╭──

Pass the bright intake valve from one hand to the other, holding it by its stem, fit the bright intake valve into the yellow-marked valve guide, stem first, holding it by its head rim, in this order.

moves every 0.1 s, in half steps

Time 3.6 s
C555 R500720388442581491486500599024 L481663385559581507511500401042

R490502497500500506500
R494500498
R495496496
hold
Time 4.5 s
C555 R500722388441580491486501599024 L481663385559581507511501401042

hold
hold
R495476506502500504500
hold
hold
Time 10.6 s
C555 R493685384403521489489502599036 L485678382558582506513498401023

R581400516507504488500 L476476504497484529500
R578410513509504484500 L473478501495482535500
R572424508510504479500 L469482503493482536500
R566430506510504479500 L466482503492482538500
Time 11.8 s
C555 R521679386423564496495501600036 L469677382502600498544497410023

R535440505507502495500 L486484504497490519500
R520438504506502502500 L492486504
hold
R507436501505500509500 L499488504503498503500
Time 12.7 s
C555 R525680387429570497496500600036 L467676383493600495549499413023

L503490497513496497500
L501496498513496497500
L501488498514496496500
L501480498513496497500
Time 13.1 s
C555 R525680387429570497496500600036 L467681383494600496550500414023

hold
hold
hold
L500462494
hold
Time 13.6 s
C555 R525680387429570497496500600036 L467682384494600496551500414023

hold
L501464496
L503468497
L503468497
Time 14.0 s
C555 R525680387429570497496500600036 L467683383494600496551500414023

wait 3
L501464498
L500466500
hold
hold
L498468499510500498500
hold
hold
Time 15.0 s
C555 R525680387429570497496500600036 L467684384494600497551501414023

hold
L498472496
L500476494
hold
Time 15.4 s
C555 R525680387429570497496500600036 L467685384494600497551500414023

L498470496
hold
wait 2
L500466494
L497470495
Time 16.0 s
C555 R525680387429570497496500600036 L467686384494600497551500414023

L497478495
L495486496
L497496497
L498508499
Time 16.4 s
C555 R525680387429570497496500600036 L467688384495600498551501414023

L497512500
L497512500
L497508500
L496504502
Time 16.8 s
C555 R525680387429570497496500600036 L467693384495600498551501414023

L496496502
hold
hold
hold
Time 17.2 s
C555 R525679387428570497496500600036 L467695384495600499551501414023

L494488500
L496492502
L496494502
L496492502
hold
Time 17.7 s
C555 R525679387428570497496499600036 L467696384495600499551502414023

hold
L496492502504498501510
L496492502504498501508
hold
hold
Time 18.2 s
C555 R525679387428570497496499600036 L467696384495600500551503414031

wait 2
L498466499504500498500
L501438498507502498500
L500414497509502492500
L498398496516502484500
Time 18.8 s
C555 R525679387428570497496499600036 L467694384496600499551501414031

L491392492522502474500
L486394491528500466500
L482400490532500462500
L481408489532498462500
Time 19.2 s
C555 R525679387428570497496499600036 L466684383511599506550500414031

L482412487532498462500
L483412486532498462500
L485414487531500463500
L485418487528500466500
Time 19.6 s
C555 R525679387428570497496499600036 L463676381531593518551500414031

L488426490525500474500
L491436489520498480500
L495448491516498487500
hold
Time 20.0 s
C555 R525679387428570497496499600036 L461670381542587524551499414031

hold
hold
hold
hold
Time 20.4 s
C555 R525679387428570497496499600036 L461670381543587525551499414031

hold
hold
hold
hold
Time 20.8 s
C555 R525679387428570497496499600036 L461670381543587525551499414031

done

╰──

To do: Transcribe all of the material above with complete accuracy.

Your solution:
Pass the bright intake valve from one hand to the other, holding it by its stem, fit the bright intake valve into the yellow-marked valve guide, stem first, holding it by its head rim, in this order.

moves every 0.1 s, in half steps

Time 3.6 s
C555 R500720388442581491486500599024 L481663385559581507511500401042

R490502497500500506500
R494500498
R495496496
hold
Time 4.5 s
C555 R500722388441580491486501599024 L481663385559581507511501401042

hold
hold
R495476506502500504500
hold
hold
Time 10.6 s
C555 R493685384403521489489502599036 L485678382558582506513498401023

R581400516507504488500 L476476504497484529500
R578410513509504484500 L473478501495482535500
R572424508510504479500 L469482503493482536500
R566430506510504479500 L466482503492482538500
Time 11.8 s
C555 R521679386423564496495501600036 L469677382502600498544497410023

R535440505507502495500 L486484504497490519500
R520438504506502502500 L492486504
hold
R507436501505500509500 L499488504503498503500
Time 12.7 s
C555 R525680387429570497496500600036 L467676383493600495549499413023

L503490497513496497500
L501496498513496497500
L501488498514496496500
L501480498513496497500
Time 13.1 s
C555 R525680387429570497496500600036 L467681383494600496550500414023

hold
hold
hold
L500462494
hold
Time 13.6 s
C555 R525680387429570497496500600036 L467682384494600496551500414023

hold
L501464496
L503468497
L503468497
Time 14.0 s
C555 R525680387429570497496500600036 L467683383494600496551500414023

wait 3
L501464498
L500466500
hold
hold
L498468499510500498500
hold
hold
Time 15.0 s
C555 R525680387429570497496500600036 L467684384494600497551501414023

hold
L498472496
L500476494
hold
Time 15.4 s
C555 R525680387429570497496500600036 L467685384494600497551500414023

L498470496
hold
wait 2
L500466494
L497470495
Time 16.0 s
C555 R525680387429570497496500600036 L467686384494600497551500414023

L497478495
L495486496
L497496497
L498508499
Time 16.4 s
C555 R525680387429570497496500600036 L467688384495600498551501414023

L497512500
L497512500
L497508500
L496504502
Time 16.8 s
C555 R525680387429570497496500600036 L467693384495600498551501414023

L496496502
hold
hold
hold
Time 17.2 s
C555 R525679387428570497496500600036 L467695384495600499551501414023

L494488500
L496492502
L496494502
L496492502
hold
Time 17.7 s
C555 R525679387428570497496499600036 L467696384495600499551502414023

hold
L496492502504498501510
L496492502504498501508
hold
hold
Time 18.2 s
C555 R525679387428570497496499600036 L467696384495600500551503414031

wait 2
L498466499504500498500
L501438498507502498500
L500414497509502492500
L498398496516502484500
Time 18.8 s
C555 R525679387428570497496499600036 L467694384496600499551501414031

L491392492522502474500
L486394491528500466500
L482400490532500462500
L481408489532498462500
Time 19.2 s
C555 R525679387428570497496499600036 L466684383511599506550500414031

L482412487532498462500
L483412486532498462500
L485414487531500463500
L485418487528500466500
Time 19.6 s
C555 R525679387428570497496499600036 L463676381531593518551500414031

L488426490525500474500
L491436489520498480500
L495448491516498487500
hold
Time 20.0 s
C555 R525679387428570497496499600036 L461670381542587524551499414031

hold
hold
hold
hold
Time 20.4 s
C555 R525679387428570497496499600036 L461670381543587525551499414031

hold
hold
hold
hold
Time 20.8 s
C555 R525679387428570497496499600036 L461670381543587525551499414031

done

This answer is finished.